Vue aérienne d'un site d'exploitation minière.

Le camp Esker de Noront Resources, situé dans le Cercle de feu.

Photo : Noront Resources

Malgré cette opposition, les évaluations environnementales mandatées par la province pour chacune des routes ont avancé au cours des 18 derniers mois, puisque les deux communautés concernées directement par les routes -- les Premières Nations de Webequie et de Marten Falls -- appuient le projet.

Mais selon une coalition composée de la clinique juridique Osgoode Hall, de Greenpeace Canada, du Conseil des Canadiens et de Mines Alerte Canada, Noront Resources a cherché a minimiser l'opposition des groupes autochtones au projet depuis 2015.

« Noront Resources n’a pas sérieusement documenté l’opposition des Autochtones, ce qui pourrait potentiellement induire les investisseurs en erreur. »

— Une citation de  Lettre de la coalition

Des incertitudes au niveau des coûts

Selon des documents obtenus par CBC, la province estime que le coût global de la construction des routes se situe entre 1,1 milliard de dollars et 1,6 milliard de dollars.

Un communiqué du gouvernement ontarien précise que l'infrastructure routière proposée serait disponible pour un usage public et privé, et que les coûts réels seront connus après l’évaluation environnementale en cours.

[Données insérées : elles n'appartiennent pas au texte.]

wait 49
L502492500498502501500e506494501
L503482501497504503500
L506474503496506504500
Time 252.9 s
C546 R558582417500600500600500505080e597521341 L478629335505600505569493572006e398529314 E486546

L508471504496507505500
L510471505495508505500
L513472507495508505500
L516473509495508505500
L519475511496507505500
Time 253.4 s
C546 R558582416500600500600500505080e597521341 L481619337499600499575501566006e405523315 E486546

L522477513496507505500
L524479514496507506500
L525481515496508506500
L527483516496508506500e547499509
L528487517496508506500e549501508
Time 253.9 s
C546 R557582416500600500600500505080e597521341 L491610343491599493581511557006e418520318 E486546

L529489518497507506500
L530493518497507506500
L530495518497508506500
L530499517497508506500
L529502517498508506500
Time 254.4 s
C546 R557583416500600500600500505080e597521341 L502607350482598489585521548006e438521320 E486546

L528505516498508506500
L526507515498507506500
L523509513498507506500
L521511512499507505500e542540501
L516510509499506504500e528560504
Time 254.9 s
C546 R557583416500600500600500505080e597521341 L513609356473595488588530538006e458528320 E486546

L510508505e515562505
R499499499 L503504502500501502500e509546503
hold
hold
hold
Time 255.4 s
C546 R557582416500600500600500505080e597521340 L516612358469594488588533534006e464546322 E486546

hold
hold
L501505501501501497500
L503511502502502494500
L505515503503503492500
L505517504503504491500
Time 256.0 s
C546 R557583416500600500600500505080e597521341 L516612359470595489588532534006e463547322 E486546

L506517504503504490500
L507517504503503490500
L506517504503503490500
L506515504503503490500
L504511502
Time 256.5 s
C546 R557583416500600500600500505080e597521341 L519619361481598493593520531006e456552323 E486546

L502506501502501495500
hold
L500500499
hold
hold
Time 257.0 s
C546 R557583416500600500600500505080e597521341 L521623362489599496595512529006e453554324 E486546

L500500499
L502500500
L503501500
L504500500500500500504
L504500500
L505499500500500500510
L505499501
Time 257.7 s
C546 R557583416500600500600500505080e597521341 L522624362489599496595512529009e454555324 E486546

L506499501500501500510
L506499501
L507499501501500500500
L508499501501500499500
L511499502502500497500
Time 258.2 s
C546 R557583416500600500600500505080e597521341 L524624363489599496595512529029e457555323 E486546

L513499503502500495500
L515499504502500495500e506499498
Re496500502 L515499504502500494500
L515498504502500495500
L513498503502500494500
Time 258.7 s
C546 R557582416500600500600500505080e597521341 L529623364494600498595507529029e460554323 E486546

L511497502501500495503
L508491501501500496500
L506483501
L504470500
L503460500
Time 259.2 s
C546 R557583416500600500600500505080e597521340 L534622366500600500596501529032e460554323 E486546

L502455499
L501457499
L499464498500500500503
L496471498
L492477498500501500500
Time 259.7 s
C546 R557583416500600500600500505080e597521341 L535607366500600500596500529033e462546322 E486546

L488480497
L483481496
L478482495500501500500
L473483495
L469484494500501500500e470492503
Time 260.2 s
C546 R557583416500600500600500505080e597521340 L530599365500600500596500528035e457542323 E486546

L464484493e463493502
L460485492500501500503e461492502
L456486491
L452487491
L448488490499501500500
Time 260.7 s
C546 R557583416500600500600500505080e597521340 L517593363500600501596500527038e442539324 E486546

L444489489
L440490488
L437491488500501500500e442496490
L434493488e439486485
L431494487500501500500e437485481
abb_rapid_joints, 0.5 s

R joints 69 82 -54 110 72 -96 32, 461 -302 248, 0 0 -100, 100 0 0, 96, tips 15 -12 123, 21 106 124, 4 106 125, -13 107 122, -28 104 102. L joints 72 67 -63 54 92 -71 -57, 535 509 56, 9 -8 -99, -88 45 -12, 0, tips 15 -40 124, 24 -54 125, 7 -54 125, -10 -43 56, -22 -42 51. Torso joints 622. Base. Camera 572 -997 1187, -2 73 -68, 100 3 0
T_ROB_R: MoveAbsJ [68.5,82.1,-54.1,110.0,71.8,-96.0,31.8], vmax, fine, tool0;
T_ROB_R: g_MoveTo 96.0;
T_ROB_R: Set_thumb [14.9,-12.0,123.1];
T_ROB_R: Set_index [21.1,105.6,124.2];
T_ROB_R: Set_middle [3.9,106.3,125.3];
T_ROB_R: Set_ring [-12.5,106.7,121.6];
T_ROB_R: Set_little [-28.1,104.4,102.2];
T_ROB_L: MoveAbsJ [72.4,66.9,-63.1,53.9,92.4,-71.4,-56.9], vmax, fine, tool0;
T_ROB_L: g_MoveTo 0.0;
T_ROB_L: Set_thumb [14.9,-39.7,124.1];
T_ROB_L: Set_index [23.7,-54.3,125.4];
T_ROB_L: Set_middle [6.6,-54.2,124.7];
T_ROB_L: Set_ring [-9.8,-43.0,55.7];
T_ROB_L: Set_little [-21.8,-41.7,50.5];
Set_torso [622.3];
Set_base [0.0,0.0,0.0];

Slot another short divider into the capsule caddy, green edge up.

La province a déjà demandé au gouvernement fédéral un soutien financier allant de 557 millions de dollars et 779 millions de dollars pour le projet.

À qui revient la facture?

Au moment de la découverte des gisements miniers du Cercle de feu, les entreprises minières avaient proposé de développer le corridor de transport pour se rendre aux gisements elles-mêmes.

Dayne sourit à la caméra.

Dayna Scott est professeure agrégée et chaire de recherche en droit et justice environnementale à l'Université York à Toronto.

Photo : Université York à Toronto

Mais ces dernières années, la facture de la construction des routes et les évaluations environnementales semble avoir été transférées au gouvernement et aux contribuables commente Mme Scott.

« À quel moment a-t-on décidé que ce seraient les Ontariens qui paieraient pour ces routes, et non les entreprises minières qui bénéficient directement de l’extraction des minéraux ? »

— Une citation de  Dayna Scott, professeure agrégée et chaire de recherche en droit et justice environnementale à l'Université York à Toronto et auteure de la demande

Mme Scott espère qu'une enquête de la vérificatrice générale favorisera une plus grande responsabilité et transparence pour les dépenses gouvernementales.

Le directeur de Noront Resources, Alan Coutts, ainsi que le ministre des Ressources naturelles de la province, Greg Rickford, ont tous deux décliné une demande d’entrevue de CBC.